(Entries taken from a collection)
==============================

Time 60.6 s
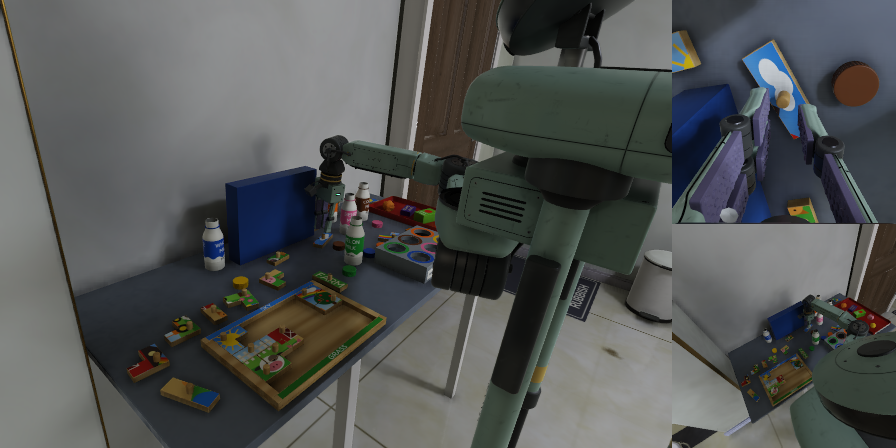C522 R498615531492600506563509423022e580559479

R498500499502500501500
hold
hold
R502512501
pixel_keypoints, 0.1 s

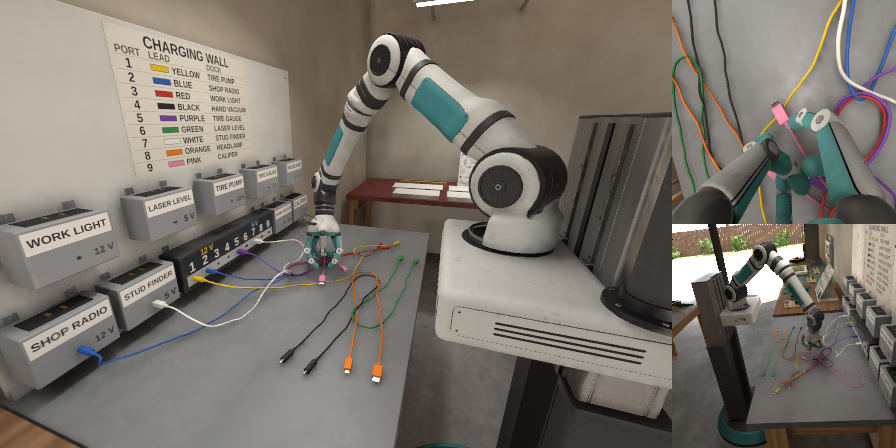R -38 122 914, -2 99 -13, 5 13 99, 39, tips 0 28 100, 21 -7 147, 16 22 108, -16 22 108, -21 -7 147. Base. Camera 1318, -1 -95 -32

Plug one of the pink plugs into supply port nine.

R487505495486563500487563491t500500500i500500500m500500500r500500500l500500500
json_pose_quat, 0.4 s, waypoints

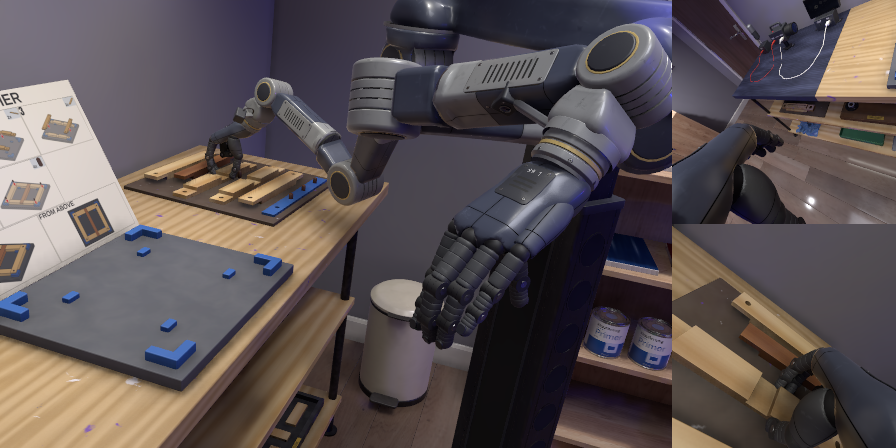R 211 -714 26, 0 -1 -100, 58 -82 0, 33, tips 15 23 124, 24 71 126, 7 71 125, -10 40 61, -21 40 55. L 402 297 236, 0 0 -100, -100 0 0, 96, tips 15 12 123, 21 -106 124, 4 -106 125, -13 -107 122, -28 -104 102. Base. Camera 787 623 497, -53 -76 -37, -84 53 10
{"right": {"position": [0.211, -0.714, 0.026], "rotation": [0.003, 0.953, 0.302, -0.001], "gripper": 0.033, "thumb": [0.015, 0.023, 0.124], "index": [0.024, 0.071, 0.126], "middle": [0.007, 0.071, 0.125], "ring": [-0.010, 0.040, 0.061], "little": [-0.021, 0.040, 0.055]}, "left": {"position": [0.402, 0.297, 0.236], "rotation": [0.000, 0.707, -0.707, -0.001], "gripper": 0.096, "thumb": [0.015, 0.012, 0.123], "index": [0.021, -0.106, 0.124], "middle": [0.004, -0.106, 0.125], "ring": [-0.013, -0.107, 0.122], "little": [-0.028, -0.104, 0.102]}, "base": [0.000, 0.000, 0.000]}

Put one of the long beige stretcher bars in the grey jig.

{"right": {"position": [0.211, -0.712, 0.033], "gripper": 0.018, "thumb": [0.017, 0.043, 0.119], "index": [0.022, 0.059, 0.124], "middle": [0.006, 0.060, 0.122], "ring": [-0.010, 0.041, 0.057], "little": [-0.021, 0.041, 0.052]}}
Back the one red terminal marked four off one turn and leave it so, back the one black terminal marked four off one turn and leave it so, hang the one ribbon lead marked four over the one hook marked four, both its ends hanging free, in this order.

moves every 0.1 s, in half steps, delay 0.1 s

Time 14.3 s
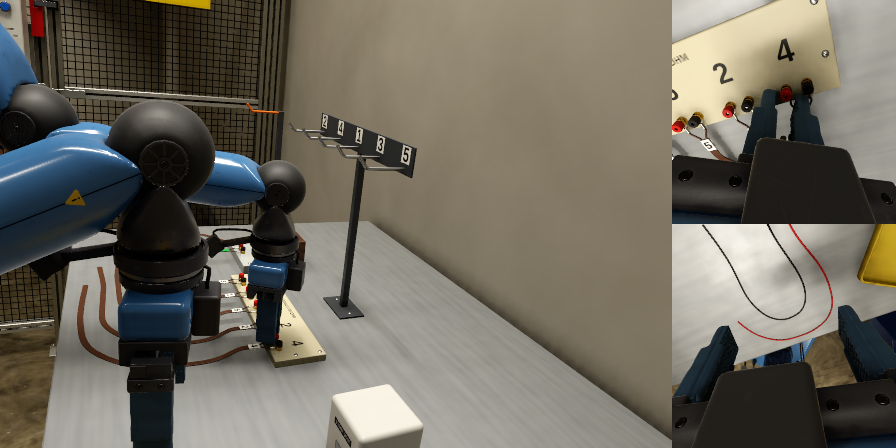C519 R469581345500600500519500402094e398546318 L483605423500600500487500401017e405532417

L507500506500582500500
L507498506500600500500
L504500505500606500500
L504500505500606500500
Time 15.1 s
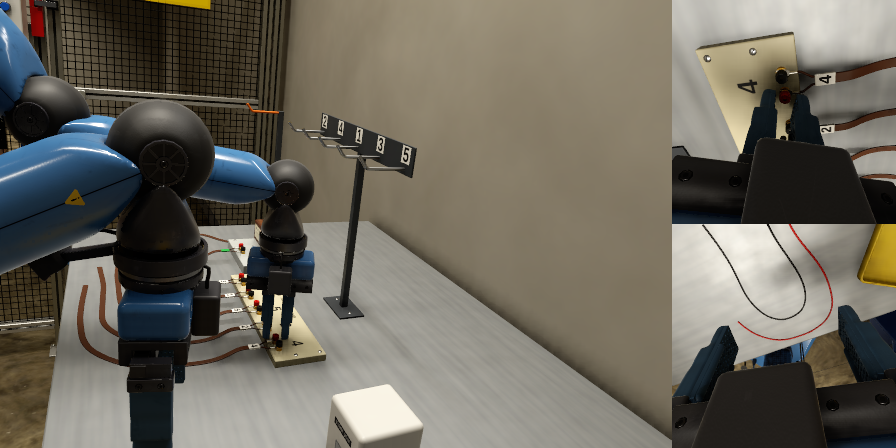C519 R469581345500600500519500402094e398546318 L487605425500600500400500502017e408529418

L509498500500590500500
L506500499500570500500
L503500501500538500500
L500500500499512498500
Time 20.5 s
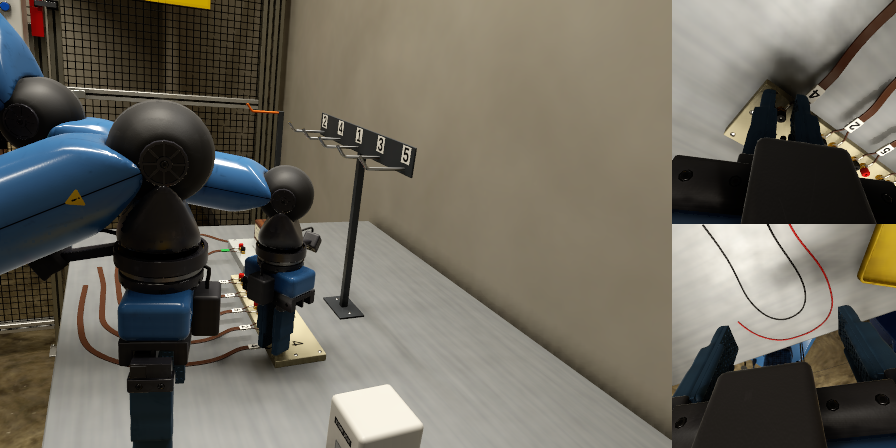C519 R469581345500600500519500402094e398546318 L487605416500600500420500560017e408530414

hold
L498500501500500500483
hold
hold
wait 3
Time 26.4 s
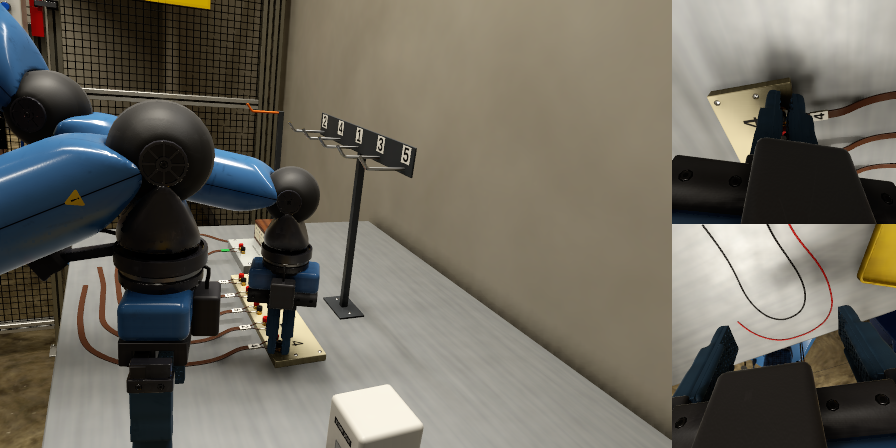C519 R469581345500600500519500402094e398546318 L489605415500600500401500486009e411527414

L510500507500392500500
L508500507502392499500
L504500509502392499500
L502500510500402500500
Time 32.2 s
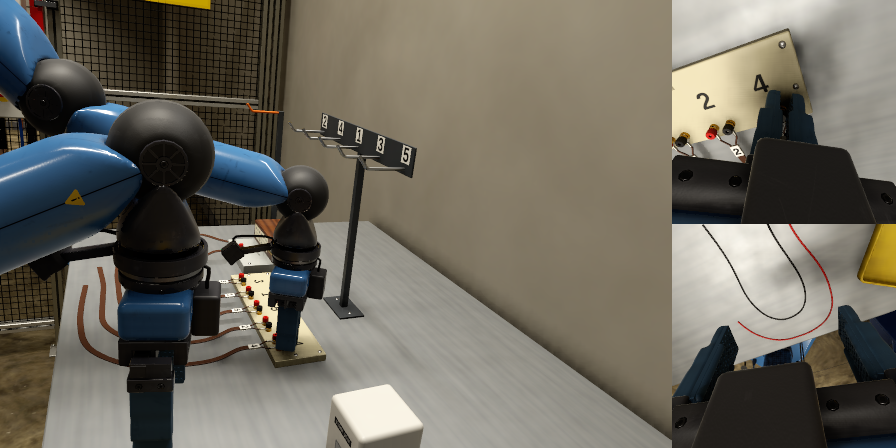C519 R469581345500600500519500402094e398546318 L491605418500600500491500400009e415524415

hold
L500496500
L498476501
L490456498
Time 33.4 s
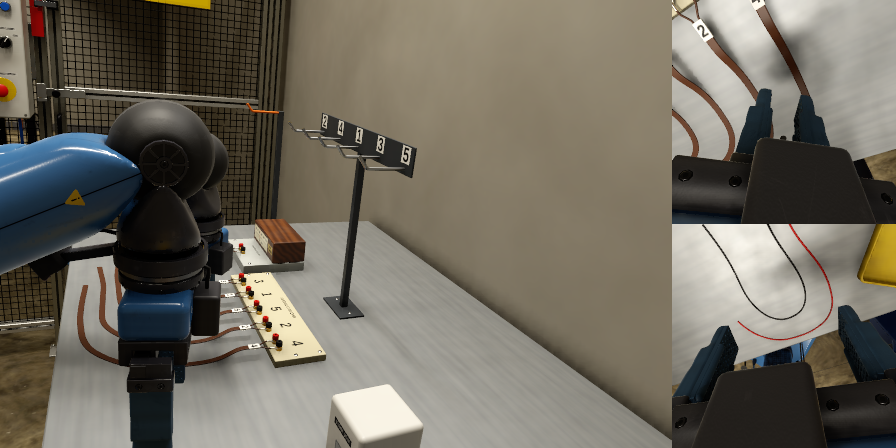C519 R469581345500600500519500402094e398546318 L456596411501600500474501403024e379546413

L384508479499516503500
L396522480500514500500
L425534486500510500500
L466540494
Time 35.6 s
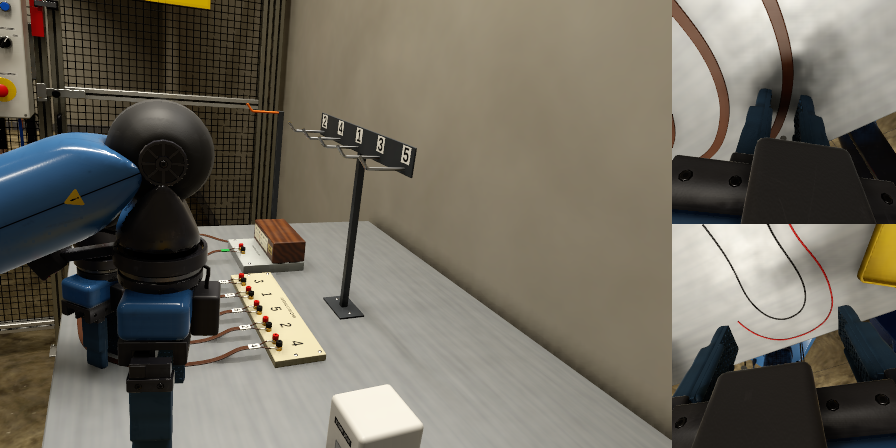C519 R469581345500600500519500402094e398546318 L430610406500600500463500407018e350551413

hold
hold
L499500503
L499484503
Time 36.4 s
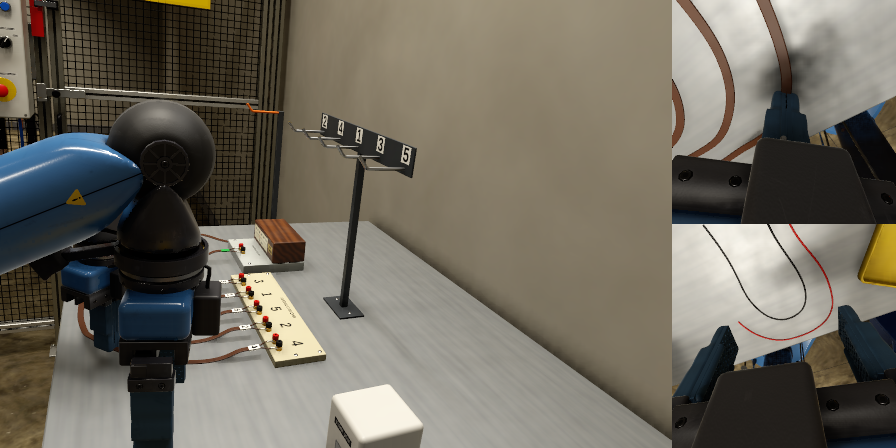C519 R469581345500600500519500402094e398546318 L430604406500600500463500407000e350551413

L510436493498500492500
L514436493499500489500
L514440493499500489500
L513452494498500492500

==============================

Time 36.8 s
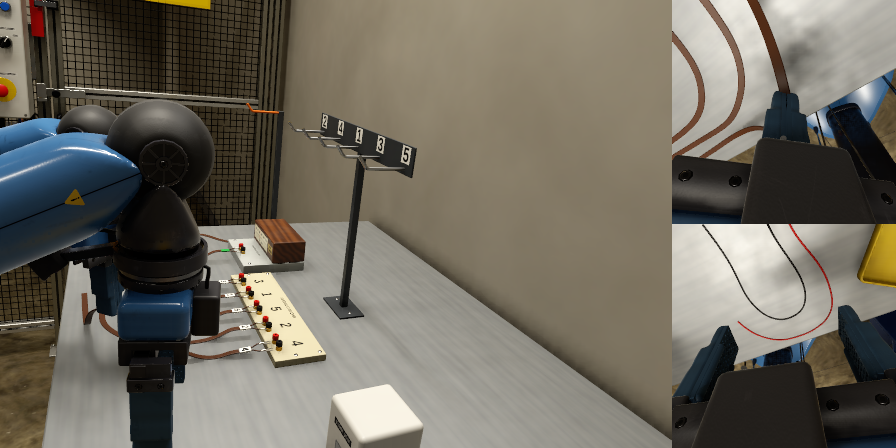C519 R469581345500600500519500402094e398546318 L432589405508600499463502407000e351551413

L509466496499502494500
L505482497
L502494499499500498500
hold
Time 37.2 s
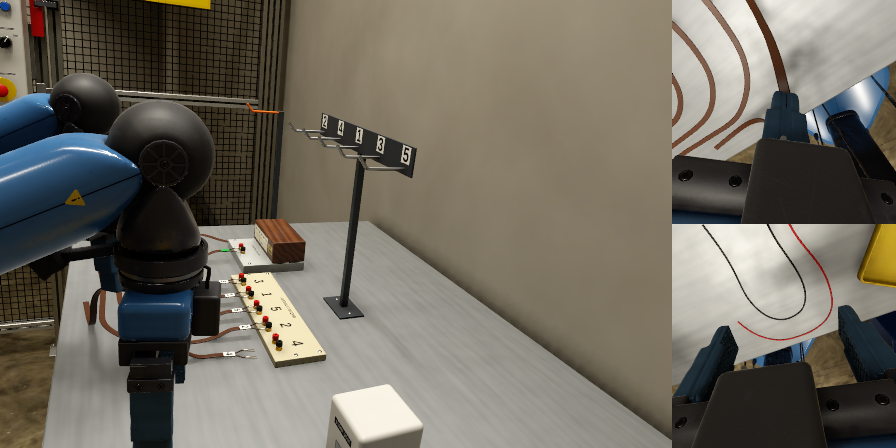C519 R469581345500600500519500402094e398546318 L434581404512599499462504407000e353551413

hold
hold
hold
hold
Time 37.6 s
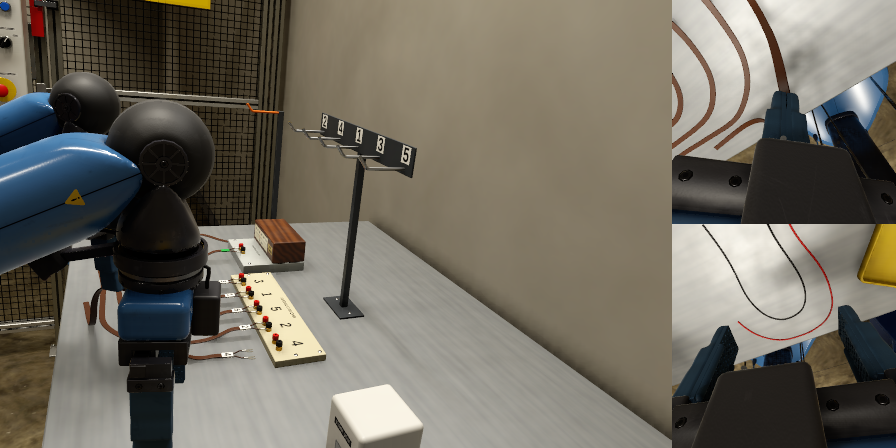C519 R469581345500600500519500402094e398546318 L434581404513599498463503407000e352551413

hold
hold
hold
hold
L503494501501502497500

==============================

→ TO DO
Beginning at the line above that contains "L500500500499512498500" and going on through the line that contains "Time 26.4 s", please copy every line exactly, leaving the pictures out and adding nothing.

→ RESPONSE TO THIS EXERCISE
L500500500499512498500
Time 20.5 s
C519 R469581345500600500519500402094e398546318 L487605416500600500420500560017e408530414

hold
L498500501500500500483
hold
hold
wait 3
Time 26.4 s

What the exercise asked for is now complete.